Según él, los toros son la manifestación
más flagrante de la barbarie humana. Su artículo evoca a las hordas
sádicas que hicieron “una protesta ensordecedora” cuando don Miguel
Primo de Rivera, en 1928, ordenó que se protegiese con gualdrapas
forradas a los caballos de la suerte de varas que, hasta entonces,
morían como moscas despanzurrados por los toros. Y, al parecer, era
eso, más que la lidia, lo que los aficionados querían ver: el
sufrimiento y la matanza de los brutos. He asistido a muchas corridas
en mi vida y no recuerdo una sola en la que haya visto a las tribunas
regocijarse cuando un toro derriba o hiere a un caballo; más bien, la
reacción del público es siempre la contraria.

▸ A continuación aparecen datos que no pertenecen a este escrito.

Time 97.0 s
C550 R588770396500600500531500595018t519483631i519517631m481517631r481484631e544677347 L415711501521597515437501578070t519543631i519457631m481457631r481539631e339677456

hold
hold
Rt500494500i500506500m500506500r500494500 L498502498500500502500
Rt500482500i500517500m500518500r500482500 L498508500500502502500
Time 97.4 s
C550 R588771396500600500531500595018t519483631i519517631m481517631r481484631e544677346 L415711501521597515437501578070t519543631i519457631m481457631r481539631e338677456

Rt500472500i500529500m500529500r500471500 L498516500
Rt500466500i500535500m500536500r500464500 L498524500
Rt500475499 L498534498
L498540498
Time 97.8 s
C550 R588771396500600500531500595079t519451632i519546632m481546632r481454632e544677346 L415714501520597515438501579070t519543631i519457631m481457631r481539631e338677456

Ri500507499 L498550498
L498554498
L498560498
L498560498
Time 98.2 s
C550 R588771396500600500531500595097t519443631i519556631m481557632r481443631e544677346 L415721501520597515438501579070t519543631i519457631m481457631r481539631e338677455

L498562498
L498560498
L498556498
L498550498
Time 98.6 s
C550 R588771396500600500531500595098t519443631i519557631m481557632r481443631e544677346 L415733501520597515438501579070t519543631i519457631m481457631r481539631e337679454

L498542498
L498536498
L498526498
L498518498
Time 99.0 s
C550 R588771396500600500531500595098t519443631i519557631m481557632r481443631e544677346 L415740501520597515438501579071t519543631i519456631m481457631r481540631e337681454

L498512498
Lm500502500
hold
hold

En los toros hay una violencia que para
muchas personas, como Sánchez Ferlosio, es intolerable, algo
absolutamente digno de respeto. Sería un atropello brutal que alguien
quisiera obligar a nadie asistir a un espectáculo que malentiende y
abomina. Es menos digno de respeto, en cambio, que él y quienes
quisieran acabar con los toros, traten de privarnos de la fiesta a los
que la amamos: un atropello a la libertad no menor que la censura de
prensa, de libros y de ideas. Y tampoco es respetable la caricatura de
la corrida como una expresión de machismo y chulería en la que se
expresaría “el alma-hecha-gesto de la españolez”. No entiendo lo que
esta frase quiere decir, pero sí la intención que la mueve y ella es un
puro disparate. “La españolez” (una entelequia que expresaría la
esencia metafísica de todo lo español) en primer lugar no existe, y, en
segundo, si existiera, estaría tan fracturada respecto a las corridas
de toros como sabemos muy bien que lo está España.
El artículo de Sánchez Ferlosio está
redactado de tal modo que, se diría, la “españolez” es algo que se
encarna solo en “los castellanos”, pues son estos, a su juicio, quienes
“se han puesto a reivindicar la alta culturalidad” de los toros.
¡Protesto! ¿Y los andaluces, vascos, gallegos, peruanos, colombianos,
mexicanos, ecuatorianos, bolivianos que defendemos la fiesta? ¿Y los
franceses, que han declarado la corrida un bien cultural de la nación?
La “barbarie” taurina tiene un arraigo mucho mayor que la geografía
castellana y llega, por ejemplo, hasta Suecia, donde, la última vez que
estuve en Estocolmo, descubrí una peña taurina con varios cientos de
afiliados.
Por otra parte, el artículo deja la
impresión de que, por haber prohibido los toros, los catalanes quedan
exonerados del oprobio barbárico. Protesto, otra vez. Conozco buen
número de catalanes tan aficionados a la fiesta como yo y sin duda él
mismo recordará que, cuando se discutía la prohibición, en el
manifiesto en defensa de los toros que apareció en Barcelona, entre los
firmantes figuraba buen número de artistas e intelectuales catalanes
de primera línea, entre ellos Félix de Azúa y Pere Gimferrer.
Sánchez Ferlosio vapulea a Fernando
Savater por “la poética nebulosidad de acento vaporosamente
zambraniano” de su ensayo sobre la muerte y la tauromaquia, y
ridiculiza a Ortega y Gasset por ese “excelso ortegajo” que, en su
opinión, fue afirmar que no se puede comprender la historia de España
sin tener en cuenta la historia de las corridas. Ambas recusaciones son
innecesariamente hirientes e injustas. Savater y Ortega han escrito
ensayos que ayudan a entender la complejidad de la fiesta, su entraña
sociológica, su reverberación tradicional y mítica, sus raíces
psicológicas y su valencia artística. ¿Qué hay de ridículo en utilizar
la perspectiva taurina para estudiar, por ejemplo, la filiación que
enlaza a España con la mitología de Creta y Grecia y llega, pasando por
Goya, hasta Picasso y García Lorca, en la que destaca como
protagonista la noble estampa del toro de lidia?
Pero, tal vez, para entender cabalmente
estos ensayos hay que amar los toros y no odiarlos, pues el odio
obnubila la razón y estraga la sensibilidad. Los aficionados amamos
profundamente a los toros bravos y no queremos que se evaporen de la
faz de la tierra, que es lo que ocurriría fatalmente si las corridas
desaparecieran. Pero no ocurrirá, no todavía por lo menos, no mientras
haya corridas que, como esa semiclandestina de Marbella de la tarde del
5 de agosto, nos hagan vibrar de emoción y gratitud ante un
espectáculo de tanta perfección, y nos den tanta voluntad y razones
para seguir defendiéndolas contra la prohibición, la última ofensiva
autoritaria, disfrazada, como es habitual, de progresismo.